Klarheit über Abbauvolumen nötig

«In gemeinsamen Gesprächen mit einem externen Berater wurde rasch einmal klar, dass zwischen den beiden Kieswerk-Parteien noch zu viele offene Punkte bestehen», erklärt der Präsident der Kieswerkkommission Lenzburg, Stadtrat Martin Stücheli. Dazu gehört laut Stücheli vor allem auch die Tatsache, dass im bestehenden Richtplan über die vorgesehenen Abbaugebiete noch nicht überall Abbaubewilligungen vorliegen. «Hier ist Lenzburg einen bedeutenden Schritt weiter als Niederlenz. Das gesamte Abbaugebiet gehört den Ortsbürgern und es liegen Bewilligungen vor», so Stücheli. Deshalb musste zuerst Klarheit geschaffen werden über die möglichen Kiesabbauvolumen. Man beschloss, dafür eine Studie in Auftrag zu geben.

Das bestehende Beratungsmandat wurde vorerst sistiert. Ebenso hat sich die Beton Niederlenz-Lenzburg AG auf die Seitenlinie zurückgezogen, um die weitere Entwicklung abzuwarten.

Lösungsvorschläge weichen ab

Nach Vorliegen der Studienergebnisse haben beide Kommissionen im April ihre Vorstellungen über ein mögliches Zusammenarbeits-Konstrukt erarbeitet. «Der Stadtrat hat dieses im Mai abgesegnet.

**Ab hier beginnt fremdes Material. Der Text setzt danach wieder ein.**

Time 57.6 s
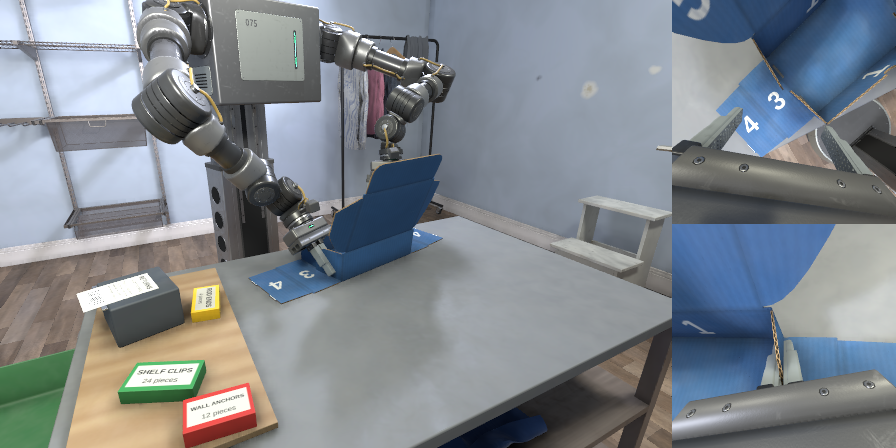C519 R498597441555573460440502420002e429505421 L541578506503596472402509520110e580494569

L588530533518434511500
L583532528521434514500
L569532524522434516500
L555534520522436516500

Anschliessend haben wir unseren Vorschlag der Kieswerkkommission Niederlenz überreicht», hält Stücheli fest. Im Gegenzug hat Niederlenz sein Angebot in Lenzburg deponiert.

Offenbar klaffen nun die beiden vorliegenden Zusammenarbeitsvorschläge noch zu weit auseinander. Niederlenz liess ausrichten, man werde im Moment nicht auf den Lenzburger Lösungsvorschlag eintreten. Vorerst wolle sich der Gemeinderat Anfang November in seiner Klausur mit der Thematik näher auseinandersetzen.

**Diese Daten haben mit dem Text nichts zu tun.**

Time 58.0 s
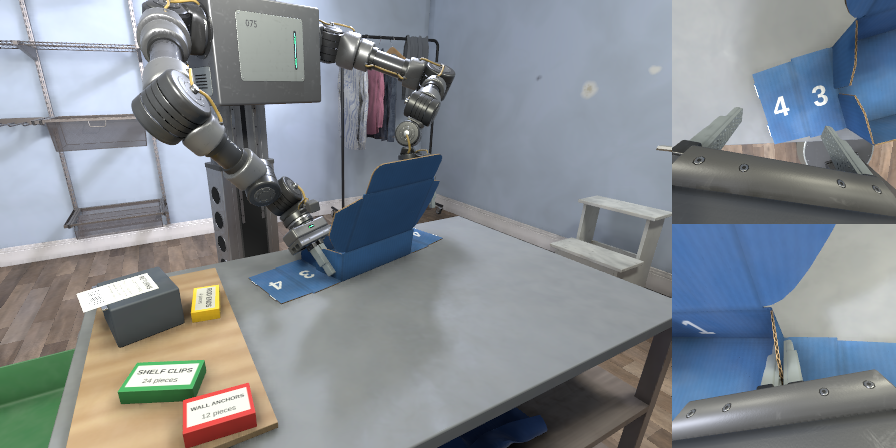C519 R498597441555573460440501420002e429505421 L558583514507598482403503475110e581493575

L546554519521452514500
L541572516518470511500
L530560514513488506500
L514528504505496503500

Niederlenz ist zu stark abhängig

Doch weshalb genau stagnieren die Gespräche? Für den Niederlenzer Partner scheint es derzeit ein heikles Thema zu sein. Gemeindeammann Maurice Humard gibt sich auf Anfrage zurückhaltend. «Die vorliegenden Zusammenarbeitsvorschläge gehen uns zu wenig weit und lösen unsere Probleme nicht», sagt er. Zudem habe sich Niederlenz mit den bestehenden Kooperationen bereits zu tief in die Abhängigkeit von Partnern manövriert. Ein weiteres Unterjochen komme für sie nicht in Frage. «Die Kiesverkaufszahlen sind eingebrochen», gesteht er. Derweil man sich in Lenzburg über glänzende Absatzzahlen freut.

Ebenso widerspricht Humard Stüchelis Darstellung über die Abbaubewilligungen. Bis jetzt habe man alles gemacht für eine gute Zusammenarbeit, dies wäre seines Erachtens auch künftig der Fall gewesen.

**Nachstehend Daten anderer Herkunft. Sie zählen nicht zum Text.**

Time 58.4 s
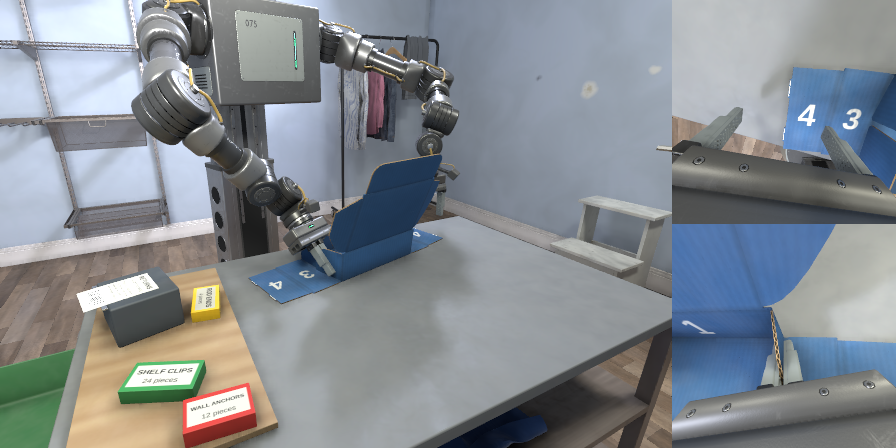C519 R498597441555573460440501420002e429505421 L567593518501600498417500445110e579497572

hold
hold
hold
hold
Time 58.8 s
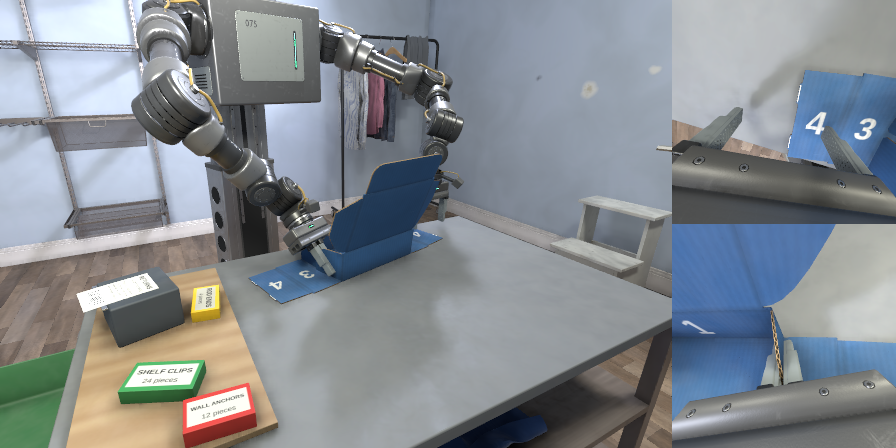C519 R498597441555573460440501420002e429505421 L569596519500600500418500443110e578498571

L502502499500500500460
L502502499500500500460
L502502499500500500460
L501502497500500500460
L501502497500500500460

Niederlenz sucht neue Lösungen

Maurice Humard verhehlt seine Enttäuschung über die bestehende Situation nicht. ««Niederlenz hat sehr grosse Abbaureserven und die Bewilligungen für die einzelnen Abbautranchen stets rechtzeitig abgeholt. Uns bleibt keine andere Wahl, als die Fühler weiter auszustrecken und Alternativen zu prüfen.»

Wann die beiden Gesprächspartner wieder an den Verhandlungstisch zurückkehren werden, ist derzeit noch offen. Eines steht jedoch bereits jetzt fest: Das Geschäft ist von der Traktandenliste der Wintergemeindeversammlungen sowohl Lenzburger als auch der Niederlenzer Ortsbürger gestrichen.